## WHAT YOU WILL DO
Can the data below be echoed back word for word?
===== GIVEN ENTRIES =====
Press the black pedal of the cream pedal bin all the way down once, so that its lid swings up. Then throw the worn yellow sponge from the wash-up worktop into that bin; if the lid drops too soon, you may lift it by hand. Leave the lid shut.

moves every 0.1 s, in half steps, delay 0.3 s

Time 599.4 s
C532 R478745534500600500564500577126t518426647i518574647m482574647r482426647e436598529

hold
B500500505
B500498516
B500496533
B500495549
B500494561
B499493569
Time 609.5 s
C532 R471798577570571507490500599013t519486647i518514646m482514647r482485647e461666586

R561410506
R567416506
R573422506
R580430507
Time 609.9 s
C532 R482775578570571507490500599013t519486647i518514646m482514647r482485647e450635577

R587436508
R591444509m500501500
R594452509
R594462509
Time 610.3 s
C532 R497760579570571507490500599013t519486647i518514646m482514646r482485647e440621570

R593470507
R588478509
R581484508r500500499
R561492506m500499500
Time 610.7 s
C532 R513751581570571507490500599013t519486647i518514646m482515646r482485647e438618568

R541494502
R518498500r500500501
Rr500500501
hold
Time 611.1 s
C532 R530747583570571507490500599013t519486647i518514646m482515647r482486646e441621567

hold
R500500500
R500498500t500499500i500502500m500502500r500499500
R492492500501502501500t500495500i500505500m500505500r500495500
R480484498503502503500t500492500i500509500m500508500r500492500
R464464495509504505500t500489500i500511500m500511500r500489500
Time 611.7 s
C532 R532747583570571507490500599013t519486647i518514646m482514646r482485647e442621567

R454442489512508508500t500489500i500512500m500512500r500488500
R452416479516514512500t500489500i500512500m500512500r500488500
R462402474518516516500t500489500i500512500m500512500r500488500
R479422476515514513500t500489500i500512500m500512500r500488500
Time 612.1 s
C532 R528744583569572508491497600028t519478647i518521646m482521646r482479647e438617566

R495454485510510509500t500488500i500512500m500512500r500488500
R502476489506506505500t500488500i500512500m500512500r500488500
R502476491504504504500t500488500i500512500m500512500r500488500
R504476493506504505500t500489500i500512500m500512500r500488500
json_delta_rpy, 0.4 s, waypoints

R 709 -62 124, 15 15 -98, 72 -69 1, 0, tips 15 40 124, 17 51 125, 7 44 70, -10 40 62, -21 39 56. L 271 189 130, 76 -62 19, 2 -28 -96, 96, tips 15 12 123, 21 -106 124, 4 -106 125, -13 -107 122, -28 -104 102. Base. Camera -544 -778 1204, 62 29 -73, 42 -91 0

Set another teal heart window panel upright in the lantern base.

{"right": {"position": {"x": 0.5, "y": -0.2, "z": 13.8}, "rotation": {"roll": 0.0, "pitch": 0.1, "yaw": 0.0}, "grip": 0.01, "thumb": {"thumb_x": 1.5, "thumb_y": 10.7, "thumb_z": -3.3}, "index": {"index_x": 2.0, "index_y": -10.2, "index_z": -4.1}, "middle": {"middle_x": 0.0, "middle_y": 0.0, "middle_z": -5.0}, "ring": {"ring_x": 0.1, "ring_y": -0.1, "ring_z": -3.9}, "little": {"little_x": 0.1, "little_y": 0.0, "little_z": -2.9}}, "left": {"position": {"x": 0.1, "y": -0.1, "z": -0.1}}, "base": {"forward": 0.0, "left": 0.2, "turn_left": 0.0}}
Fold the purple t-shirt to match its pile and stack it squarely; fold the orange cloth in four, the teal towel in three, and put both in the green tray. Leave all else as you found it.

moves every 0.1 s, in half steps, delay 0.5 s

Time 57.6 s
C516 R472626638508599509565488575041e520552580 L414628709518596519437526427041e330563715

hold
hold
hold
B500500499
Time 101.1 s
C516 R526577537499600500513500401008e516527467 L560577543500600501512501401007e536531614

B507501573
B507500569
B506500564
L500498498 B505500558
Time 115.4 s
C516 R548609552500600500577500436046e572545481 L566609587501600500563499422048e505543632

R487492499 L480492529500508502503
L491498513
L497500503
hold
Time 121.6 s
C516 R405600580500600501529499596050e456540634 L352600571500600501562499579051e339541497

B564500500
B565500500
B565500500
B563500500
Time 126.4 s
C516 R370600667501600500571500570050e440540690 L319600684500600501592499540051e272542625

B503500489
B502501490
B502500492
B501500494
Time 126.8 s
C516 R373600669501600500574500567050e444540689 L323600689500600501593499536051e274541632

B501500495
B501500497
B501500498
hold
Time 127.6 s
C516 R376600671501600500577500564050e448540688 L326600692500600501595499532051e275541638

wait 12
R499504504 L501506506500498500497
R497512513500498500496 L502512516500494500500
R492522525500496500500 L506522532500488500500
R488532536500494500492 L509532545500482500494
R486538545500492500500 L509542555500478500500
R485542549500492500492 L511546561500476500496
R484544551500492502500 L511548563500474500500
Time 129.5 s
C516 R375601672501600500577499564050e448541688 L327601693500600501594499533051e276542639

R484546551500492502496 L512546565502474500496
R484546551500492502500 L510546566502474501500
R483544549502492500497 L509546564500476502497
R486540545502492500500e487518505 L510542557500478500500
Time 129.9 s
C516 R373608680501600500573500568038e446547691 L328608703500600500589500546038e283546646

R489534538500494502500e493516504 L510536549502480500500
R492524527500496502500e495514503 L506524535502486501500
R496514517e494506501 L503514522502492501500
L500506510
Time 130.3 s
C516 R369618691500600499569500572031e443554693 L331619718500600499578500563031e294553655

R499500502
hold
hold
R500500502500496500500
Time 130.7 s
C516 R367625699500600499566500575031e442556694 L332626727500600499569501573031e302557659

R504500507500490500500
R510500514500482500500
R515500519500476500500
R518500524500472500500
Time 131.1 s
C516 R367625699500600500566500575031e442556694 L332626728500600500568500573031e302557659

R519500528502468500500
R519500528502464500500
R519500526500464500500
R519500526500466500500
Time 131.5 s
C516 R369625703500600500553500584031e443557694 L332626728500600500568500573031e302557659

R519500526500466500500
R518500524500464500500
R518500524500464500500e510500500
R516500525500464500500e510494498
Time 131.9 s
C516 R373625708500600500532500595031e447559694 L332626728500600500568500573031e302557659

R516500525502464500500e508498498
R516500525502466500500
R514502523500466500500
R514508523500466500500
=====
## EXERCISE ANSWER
Press the black pedal of the cream pedal bin all the way down once, so that its lid swings up. Then throw the worn yellow sponge from the wash-up worktop into that bin; if the lid drops too soon, you may lift it by hand. Leave the lid shut.

moves every 0.1 s, in half steps, delay 0.3 s

Time 599.4 s
C532 R478745534500600500564500577126t518426647i518574647m482574647r482426647e436598529

hold
B500500505
B500498516
B500496533
B500495549
B500494561
B499493569
Time 609.5 s
C532 R471798577570571507490500599013t519486647i518514646m482514647r482485647e461666586

R561410506
R567416506
R573422506
R580430507
Time 609.9 s
C532 R482775578570571507490500599013t519486647i518514646m482514647r482485647e450635577

R587436508
R591444509m500501500
R594452509
R594462509
Time 610.3 s
C532 R497760579570571507490500599013t519486647i518514646m482514646r482485647e440621570

R593470507
R588478509
R581484508r500500499
R561492506m500499500
Time 610.7 s
C532 R513751581570571507490500599013t519486647i518514646m482515646r482485647e438618568

R541494502
R518498500r500500501
Rr500500501
hold
Time 611.1 s
C532 R530747583570571507490500599013t519486647i518514646m482515647r482486646e441621567

hold
R500500500
R500498500t500499500i500502500m500502500r500499500
R492492500501502501500t500495500i500505500m500505500r500495500
R480484498503502503500t500492500i500509500m500508500r500492500
R464464495509504505500t500489500i500511500m500511500r500489500
Time 611.7 s
C532 R532747583570571507490500599013t519486647i518514646m482514646r482485647e442621567

R454442489512508508500t500489500i500512500m500512500r500488500
R452416479516514512500t500489500i500512500m500512500r500488500
R462402474518516516500t500489500i500512500m500512500r500488500
R479422476515514513500t500489500i500512500m500512500r500488500
Time 612.1 s
C532 R528744583569572508491497600028t519478647i518521646m482521646r482479647e438617566

R495454485510510509500t500488500i500512500m500512500r500488500
R502476489506506505500t500488500i500512500m500512500r500488500
R502476491504504504500t500488500i500512500m500512500r500488500
R504476493506504505500t500489500i500512500m500512500r500488500
json_delta_rpy, 0.4 s, waypoints

R 709 -62 124, 15 15 -98, 72 -69 1, 0, tips 15 40 124, 17 51 125, 7 44 70, -10 40 62, -21 39 56. L 271 189 130, 76 -62 19, 2 -28 -96, 96, tips 15 12 123, 21 -106 124, 4 -106 125, -13 -107 122, -28 -104 102. Base. Camera -544 -778 1204, 62 29 -73, 42 -91 0

Set another teal heart window panel upright in the lantern base.

{"right": {"position": {"x": 0.5, "y": -0.2, "z": 13.8}, "rotation": {"roll": 0.0, "pitch": 0.1, "yaw": 0.0}, "grip": 0.01, "thumb": {"thumb_x": 1.5, "thumb_y": 10.7, "thumb_z": -3.3}, "index": {"index_x": 2.0, "index_y": -10.2, "index_z": -4.1}, "middle": {"middle_x": 0.0, "middle_y": 0.0, "middle_z": -5.0}, "ring": {"ring_x": 0.1, "ring_y": -0.1, "ring_z": -3.9}, "little": {"little_x": 0.1, "little_y": 0.0, "little_z": -2.9}}, "left": {"position": {"x": 0.1, "y": -0.1, "z": -0.1}}, "base": {"forward": 0.0, "left": 0.2, "turn_left": 0.0}}
Fold the purple t-shirt to match its pile and stack it squarely; fold the orange cloth in four, the teal towel in three, and put both in the green tray. Leave all else as you found it.

moves every 0.1 s, in half steps, delay 0.5 s

Time 57.6 s
C516 R472626638508599509565488575041e520552580 L414628709518596519437526427041e330563715

hold
hold
hold
B500500499
Time 101.1 s
C516 R526577537499600500513500401008e516527467 L560577543500600501512501401007e536531614

B507501573
B507500569
B506500564
L500498498 B505500558
Time 115.4 s
C516 R548609552500600500577500436046e572545481 L566609587501600500563499422048e505543632

R487492499 L480492529500508502503
L491498513
L497500503
hold
Time 121.6 s
C516 R405600580500600501529499596050e456540634 L352600571500600501562499579051e339541497

B564500500
B565500500
B565500500
B563500500
Time 126.4 s
C516 R370600667501600500571500570050e440540690 L319600684500600501592499540051e272542625

B503500489
B502501490
B502500492
B501500494
Time 126.8 s
C516 R373600669501600500574500567050e444540689 L323600689500600501593499536051e274541632

B501500495
B501500497
B501500498
hold
Time 127.6 s
C516 R376600671501600500577500564050e448540688 L326600692500600501595499532051e275541638

wait 12
R499504504 L501506506500498500497
R497512513500498500496 L502512516500494500500
R492522525500496500500 L506522532500488500500
R488532536500494500492 L509532545500482500494
R486538545500492500500 L509542555500478500500
R485542549500492500492 L511546561500476500496
R484544551500492502500 L511548563500474500500
Time 129.5 s
C516 R375601672501600500577499564050e448541688 L327601693500600501594499533051e276542639

R484546551500492502496 L512546565502474500496
R484546551500492502500 L510546566502474501500
R483544549502492500497 L509546564500476502497
R486540545502492500500e487518505 L510542557500478500500
Time 129.9 s
C516 R373608680501600500573500568038e446547691 L328608703500600500589500546038e283546646

R489534538500494502500e493516504 L510536549502480500500
R492524527500496502500e495514503 L506524535502486501500
R496514517e494506501 L503514522502492501500
L500506510
Time 130.3 s
C516 R369618691500600499569500572031e443554693 L331619718500600499578500563031e294553655

R499500502
hold
hold
R500500502500496500500
Time 130.7 s
C516 R367625699500600499566500575031e442556694 L332626727500600499569501573031e302557659

R504500507500490500500
R510500514500482500500
R515500519500476500500
R518500524500472500500
Time 131.1 s
C516 R367625699500600500566500575031e442556694 L332626728500600500568500573031e302557659

R519500528502468500500
R519500528502464500500
R519500526500464500500
R519500526500466500500
Time 131.5 s
C516 R369625703500600500553500584031e443557694 L332626728500600500568500573031e302557659

R519500526500466500500
R518500524500464500500
R518500524500464500500e510500500
R516500525500464500500e510494498
Time 131.9 s
C516 R373625708500600500532500595031e447559694 L332626728500600500568500573031e302557659

R516500525502464500500e508498498
R516500525502466500500
R514502523500466500500
R514508523500466500500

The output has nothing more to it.